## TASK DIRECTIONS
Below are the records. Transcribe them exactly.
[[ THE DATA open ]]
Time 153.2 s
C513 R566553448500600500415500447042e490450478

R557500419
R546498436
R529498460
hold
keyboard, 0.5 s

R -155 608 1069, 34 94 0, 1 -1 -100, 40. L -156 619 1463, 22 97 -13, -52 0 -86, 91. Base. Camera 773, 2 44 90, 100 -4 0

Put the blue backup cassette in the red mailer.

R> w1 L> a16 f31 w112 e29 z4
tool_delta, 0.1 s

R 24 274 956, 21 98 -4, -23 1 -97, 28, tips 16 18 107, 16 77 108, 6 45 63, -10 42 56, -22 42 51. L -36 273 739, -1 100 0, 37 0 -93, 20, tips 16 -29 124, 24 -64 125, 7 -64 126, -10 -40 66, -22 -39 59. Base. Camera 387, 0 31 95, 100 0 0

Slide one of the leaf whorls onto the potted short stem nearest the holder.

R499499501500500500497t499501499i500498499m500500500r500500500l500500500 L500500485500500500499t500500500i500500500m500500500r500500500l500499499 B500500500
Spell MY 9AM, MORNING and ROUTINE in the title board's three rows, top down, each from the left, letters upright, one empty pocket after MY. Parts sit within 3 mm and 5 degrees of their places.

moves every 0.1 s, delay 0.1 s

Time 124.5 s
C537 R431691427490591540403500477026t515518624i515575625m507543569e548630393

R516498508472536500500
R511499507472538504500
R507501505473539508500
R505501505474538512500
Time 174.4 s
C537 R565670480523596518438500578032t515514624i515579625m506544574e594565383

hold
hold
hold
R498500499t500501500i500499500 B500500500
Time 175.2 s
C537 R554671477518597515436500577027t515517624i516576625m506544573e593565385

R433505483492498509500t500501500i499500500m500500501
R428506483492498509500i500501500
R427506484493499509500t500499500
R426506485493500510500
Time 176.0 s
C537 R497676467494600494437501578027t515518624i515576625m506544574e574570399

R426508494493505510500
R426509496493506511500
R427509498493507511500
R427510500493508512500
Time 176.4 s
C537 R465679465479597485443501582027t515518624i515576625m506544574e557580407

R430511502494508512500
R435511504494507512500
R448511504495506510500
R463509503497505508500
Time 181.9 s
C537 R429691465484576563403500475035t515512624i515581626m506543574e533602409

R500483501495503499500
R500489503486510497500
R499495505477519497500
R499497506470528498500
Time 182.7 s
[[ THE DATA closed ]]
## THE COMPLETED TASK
Time 153.2 s
C513 R566553448500600500415500447042e490450478

R557500419
R546498436
R529498460
hold
keyboard, 0.5 s

R -155 608 1069, 34 94 0, 1 -1 -100, 40. L -156 619 1463, 22 97 -13, -52 0 -86, 91. Base. Camera 773, 2 44 90, 100 -4 0

Put the blue backup cassette in the red mailer.

R> w1 L> a16 f31 w112 e29 z4
tool_delta, 0.1 s

R 24 274 956, 21 98 -4, -23 1 -97, 28, tips 16 18 107, 16 77 108, 6 45 63, -10 42 56, -22 42 51. L -36 273 739, -1 100 0, 37 0 -93, 20, tips 16 -29 124, 24 -64 125, 7 -64 126, -10 -40 66, -22 -39 59. Base. Camera 387, 0 31 95, 100 0 0

Slide one of the leaf whorls onto the potted short stem nearest the holder.

R499499501500500500497t499501499i500498499m500500500r500500500l500500500 L500500485500500500499t500500500i500500500m500500500r500500500l500499499 B500500500
Spell MY 9AM, MORNING and ROUTINE in the title board's three rows, top down, each from the left, letters upright, one empty pocket after MY. Parts sit within 3 mm and 5 degrees of their places.

moves every 0.1 s, delay 0.1 s

Time 124.5 s
C537 R431691427490591540403500477026t515518624i515575625m507543569e548630393

R516498508472536500500
R511499507472538504500
R507501505473539508500
R505501505474538512500
Time 174.4 s
C537 R565670480523596518438500578032t515514624i515579625m506544574e594565383

hold
hold
hold
R498500499t500501500i500499500 B500500500
Time 175.2 s
C537 R554671477518597515436500577027t515517624i516576625m506544573e593565385

R433505483492498509500t500501500i499500500m500500501
R428506483492498509500i500501500
R427506484493499509500t500499500
R426506485493500510500
Time 176.0 s
C537 R497676467494600494437501578027t515518624i515576625m506544574e574570399

R426508494493505510500
R426509496493506511500
R427509498493507511500
R427510500493508512500
Time 176.4 s
C537 R465679465479597485443501582027t515518624i515576625m506544574e557580407

R430511502494508512500
R435511504494507512500
R448511504495506510500
R463509503497505508500
Time 181.9 s
C537 R429691465484576563403500475035t515512624i515581626m506543574e533602409

R500483501495503499500
R500489503486510497500
R499495505477519497500
R499497506470528498500
Time 182.7 s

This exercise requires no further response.